The way this works is the following: every indexing item (e.g. a network mount, a git repo etc.) is associated with a "permission tag" (e.g. `ORG-Gitlab`).
Then, we define permission groups that have multiple tags associated with them. A user can be part of a group, and their group memberships define the tags they have access to.
We can give one permission group to a user by default, so any newly logged in user has access to a few basic resources (e.g. repositories in the GitLab group that is required for loggin in).
To edit user permissions, an admin user (those that have their numeric GitLab User ID in `admin_gitlab_ids` in the config) can go to `http://search.example:8090/admin` and edit permissions.
## Development
To add a new source of documents, please add it to the scraper package, and then initialize your scraper from the [`indexer/main.go`](indexer/main.go) file with values from the configuration.
### Design Justifications
If you are reasonable, you will be surprised by the number of different services defined in the [`docker-compose.yml`](docker-compose.yaml) file. Let me explain why this is necessary.
TL;DR: `indexer` and `searcher` are split to reduce attack surface.
Services:
- `meilisearch` & `tika`: services maintained by their own teams that we use unmodified
- `indexer`: indexes network mounts, GitLab instances etc. Initially, this was a "background thread" of the search service, however, it was split out due to security considerations: if there was some kind of path traversal vulnerability in our user-facing backend code, they might be able to access any file on a NAS, as that is mounted into the same container. If we have a separate indexer that is not exposed to the outside world, the attack surface is reduced.

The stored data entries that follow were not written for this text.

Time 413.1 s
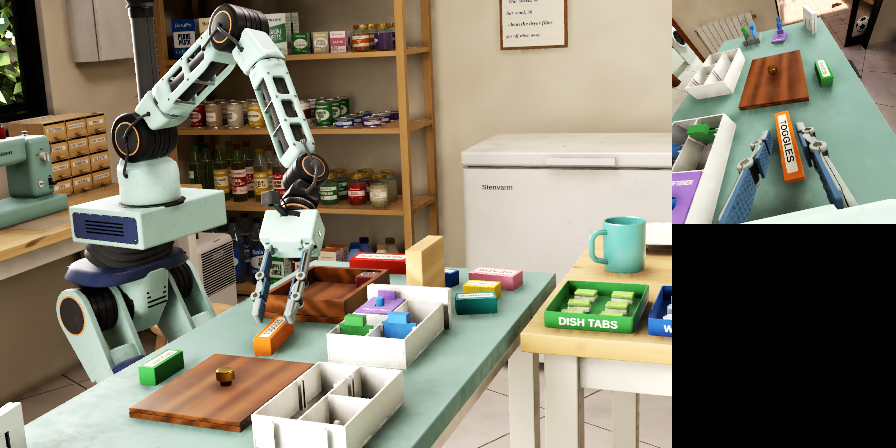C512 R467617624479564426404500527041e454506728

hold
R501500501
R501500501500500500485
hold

- `searcher`: Takes in search requests and forwards them to Meilisearch. It also does some post-processing on the search results to reduce bandwidth used (as in: only send back the most relevant section)

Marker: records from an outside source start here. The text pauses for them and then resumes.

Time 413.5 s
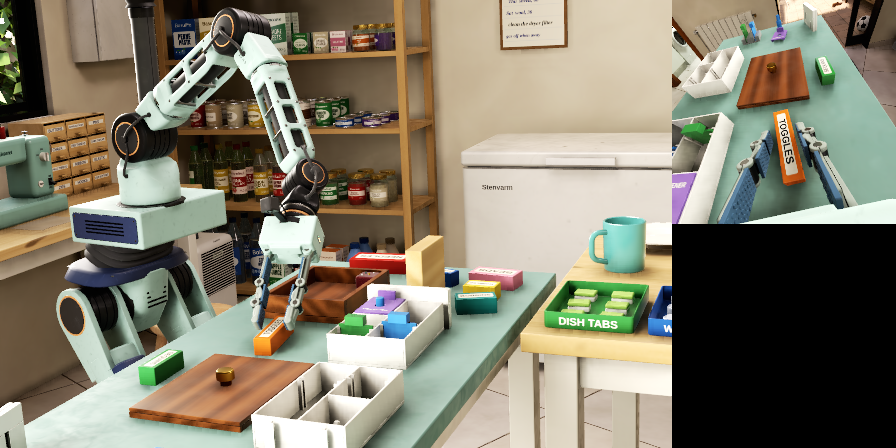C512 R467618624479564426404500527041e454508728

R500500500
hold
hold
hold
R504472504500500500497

- `embedder`: Generates text embeddings if enabled, needs a GPU
### Updating Meilisearch
If there is a new Meilisearch version, it is possible that the index format is no longer supported. You could [migrate it via a dump](https://www.meilisearch.com/docs/learn/update_and_migration/updating), or just ignore that and remove the old data (as in, just `rm -rf meili_data`).
Since text extraction is usually cached, only the reindexing of the content is required.
Also, don't just update Meilisearch and assume the search tool will still work - likely, the client library needs to be updated as well.
### [License](LICENSE)
This is free as in freedom software. Do whatever you like with it.